How Much Pollution Does a Private Jet Produce?

A private jet burns between 48 and 576 gallons of fuel per hour depending on the model, and the largest jets can emit more CO2 in a single hour of flight than an average person produces in an entire year. Per passenger, flying private is roughly 10 times more polluting than taking a commercial flight covering the same distance.

CO2 Output Per Hour of Flight

Private jets span a wide range of sizes, from small light jets to ultra-long-range aircraft, and their fuel burn rates vary accordingly. A light jet might consume around 48 gallons per hour, while a large cabin jet like the ones used for intercontinental travel can burn through 576 gallons per hour. That upper range translates to over 2,180 liters of jet fuel every 60 minutes.

Each gallon of jet fuel burned produces about 21 pounds of CO2. At the high end, a large private jet can release more than 5 tons of CO2 in a single hour of cruising. For context, the global average person produces about 4.5 tons of CO2 equivalent across an entire year. So one hour aboard a heavy business jet can exceed what most humans emit over 12 months of living, eating, commuting, and heating their homes combined.

How Private Jets Compare to Commercial Flights

The core issue with private jets isn’t just total fuel burn. It’s fuel burn divided by the number of people on board. A commercial airliner carrying 150 to 300 passengers spreads its emissions across all those seats. A private jet carrying 4 to 12 passengers does not.

On a London-to-Dubai route, a private jet produces about 9,022 kilograms of CO2 equivalent per passenger, compared to 923 kilograms for a passenger on a commercial flight. That makes the private jet roughly 10 times more polluting per person. Measured as carbon intensity (grams of CO2 per kilometer per passenger), private jet travel comes in at about 1,413 grams compared to 152 grams for commercial aviation. A single private jet passenger accounts for the same emissions as 11 people flying commercial on the same route.

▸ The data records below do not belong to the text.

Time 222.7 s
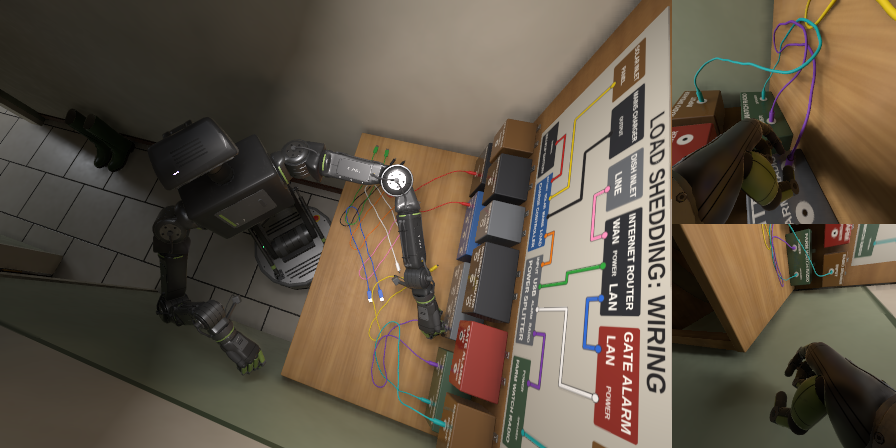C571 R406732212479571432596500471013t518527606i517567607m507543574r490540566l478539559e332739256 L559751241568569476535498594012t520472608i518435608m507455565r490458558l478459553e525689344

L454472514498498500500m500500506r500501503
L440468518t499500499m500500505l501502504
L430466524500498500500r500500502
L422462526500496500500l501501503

The gap widens further when you compare against surface transport. Private jet travel is 35 times more carbon-intensive per passenger than train travel and 52 times more than coach travel. Even a standard domestic commercial flight, at roughly 246 grams of CO2 per kilometer, is significantly dirtier than driving an average gasoline car at 170 grams per kilometer. Private jets sit at the extreme end of that spectrum.

Pollution Beyond CO2

Carbon dioxide is only part of the picture. Burning jet fuel also produces nitrogen oxides, water vapor, soot, and sulfur particles. At cruising altitude, these byproducts interact with the atmosphere in ways that amplify their warming effect well beyond what the CO2 alone would cause.

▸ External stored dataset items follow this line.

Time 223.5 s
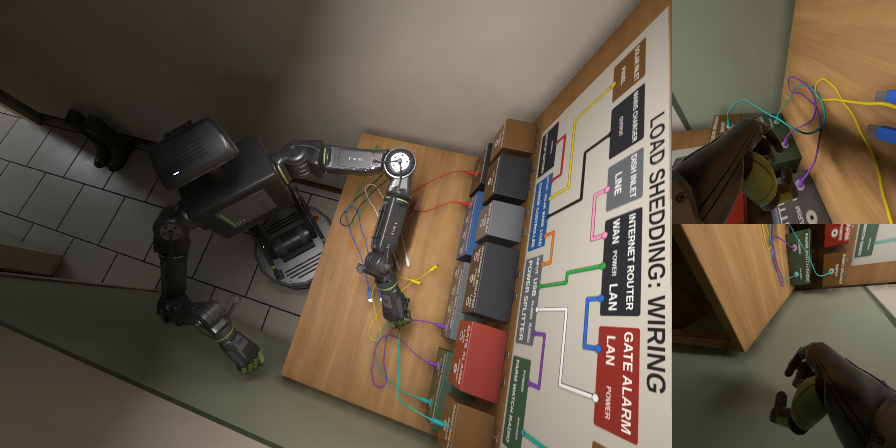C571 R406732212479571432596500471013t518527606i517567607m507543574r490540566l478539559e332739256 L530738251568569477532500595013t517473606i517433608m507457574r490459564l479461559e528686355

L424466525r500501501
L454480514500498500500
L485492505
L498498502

The most significant non-CO2 effect comes from contrails, the white streaks that form behind aircraft when hot exhaust meets cold, humid air at high altitude. Contrails trap heat radiating from Earth’s surface, and while they also reflect some incoming sunlight back into space, the net effect is warming. Current estimates put the warming from contrails at roughly 0.03 to 0.06 watts per square meter globally. That may sound small, but it means contrails from just one year of aviation warm the climate by as much as, or possibly twice as much as, the accumulated CO2 from every flight ever flown.

Private jets cruise at similar or even higher altitudes than commercial airliners, so they produce contrails under the same atmospheric conditions. Because they carry so few passengers, the contrail warming effect per person on board is disproportionately large.

Why Regulation Has Been Slow

Private aviation has largely escaped the carbon pricing that applies to other industries. In the European Union, the emissions trading system covers aviation at roughly $70 per ton of CO2, but enforcement and scope remain uneven. The IMF has proposed a global carbon price on aviation that would rise from $20 per ton in 2028 to $170 per ton by 2035, eventually reaching $500 per ton by 2050 to align with net-zero targets. Such a price, if implemented, could raise around $200 billion annually across all of aviation.

For now, private jet operators in most countries pay no carbon-specific surcharge. Jet fuel for private aviation is exempt from fuel taxes in many jurisdictions, a legacy of international agreements originally designed to support commercial air travel. Several European countries have introduced or proposed flat surcharges on private flights, but these remain modest relative to the cost of chartering or owning a jet.

Can Sustainable Fuel Close the Gap?

Sustainable aviation fuels, made from sources like used cooking oil, agricultural waste, or synthetic processes, can reduce lifecycle CO2 emissions by up to 80% compared to conventional jet fuel. They work in existing engines without modification, which makes them one of the few near-term options for cutting aviation emissions.

The catch is availability. Sustainable fuels currently make up a tiny fraction of global jet fuel supply, and production costs remain several times higher than conventional kerosene. For private jet operators willing to pay a premium, sourcing these fuels is possible at select airports, but it does nothing to address contrails, nitrogen oxides, or the fundamental inefficiency of moving a handful of passengers in a dedicated aircraft. Even with an 80% reduction in CO2, a private jet running on sustainable fuel would still emit several times more per passenger than a commercial flight on standard kerosene.